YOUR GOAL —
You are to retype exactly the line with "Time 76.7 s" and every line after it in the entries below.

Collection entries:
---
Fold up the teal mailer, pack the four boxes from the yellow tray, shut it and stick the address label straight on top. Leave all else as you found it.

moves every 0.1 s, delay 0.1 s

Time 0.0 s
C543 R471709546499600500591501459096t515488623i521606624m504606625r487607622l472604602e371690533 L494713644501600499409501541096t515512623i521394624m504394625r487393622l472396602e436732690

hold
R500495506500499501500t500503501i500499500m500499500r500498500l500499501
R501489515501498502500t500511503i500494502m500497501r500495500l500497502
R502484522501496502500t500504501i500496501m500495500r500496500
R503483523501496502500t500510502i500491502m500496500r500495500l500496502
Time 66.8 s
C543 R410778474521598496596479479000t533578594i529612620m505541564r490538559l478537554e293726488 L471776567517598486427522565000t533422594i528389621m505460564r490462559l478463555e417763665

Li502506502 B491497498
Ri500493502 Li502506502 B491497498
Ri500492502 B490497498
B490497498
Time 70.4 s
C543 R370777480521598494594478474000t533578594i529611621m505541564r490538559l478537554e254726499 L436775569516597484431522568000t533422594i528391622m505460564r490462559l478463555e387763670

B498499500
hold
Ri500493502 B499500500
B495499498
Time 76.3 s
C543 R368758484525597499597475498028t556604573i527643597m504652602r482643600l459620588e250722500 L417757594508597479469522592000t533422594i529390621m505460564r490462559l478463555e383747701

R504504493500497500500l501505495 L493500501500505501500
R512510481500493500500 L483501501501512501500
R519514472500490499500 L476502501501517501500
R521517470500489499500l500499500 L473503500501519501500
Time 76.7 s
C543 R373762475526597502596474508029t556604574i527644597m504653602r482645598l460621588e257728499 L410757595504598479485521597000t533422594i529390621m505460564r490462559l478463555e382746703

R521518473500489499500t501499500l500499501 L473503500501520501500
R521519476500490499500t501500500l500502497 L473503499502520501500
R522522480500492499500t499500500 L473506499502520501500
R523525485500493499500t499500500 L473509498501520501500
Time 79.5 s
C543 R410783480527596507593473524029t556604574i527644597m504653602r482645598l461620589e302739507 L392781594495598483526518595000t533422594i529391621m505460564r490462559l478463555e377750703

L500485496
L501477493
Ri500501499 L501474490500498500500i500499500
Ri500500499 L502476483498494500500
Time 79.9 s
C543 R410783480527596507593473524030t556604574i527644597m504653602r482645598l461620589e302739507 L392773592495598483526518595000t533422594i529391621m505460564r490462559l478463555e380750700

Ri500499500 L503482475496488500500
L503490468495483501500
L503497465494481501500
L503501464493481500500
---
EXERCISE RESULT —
Time 76.7 s
C543 R373762475526597502596474508029t556604574i527644597m504653602r482645598l460621588e257728499 L410757595504598479485521597000t533422594i529390621m505460564r490462559l478463555e382746703

R521518473500489499500t501499500l500499501 L473503500501520501500
R521519476500490499500t501500500l500502497 L473503499502520501500
R522522480500492499500t499500500 L473506499502520501500
R523525485500493499500t499500500 L473509498501520501500
Time 79.5 s
C543 R410783480527596507593473524029t556604574i527644597m504653602r482645598l461620589e302739507 L392781594495598483526518595000t533422594i529391621m505460564r490462559l478463555e377750703

L500485496
L501477493
Ri500501499 L501474490500498500500i500499500
Ri500500499 L502476483498494500500
Time 79.9 s
C543 R410783480527596507593473524030t556604574i527644597m504653602r482645598l461620589e302739507 L392773592495598483526518595000t533422594i529391621m505460564r490462559l478463555e380750700

Ri500499500 L503482475496488500500
L503490468495483501500
L503497465494481501500
L503501464493481500500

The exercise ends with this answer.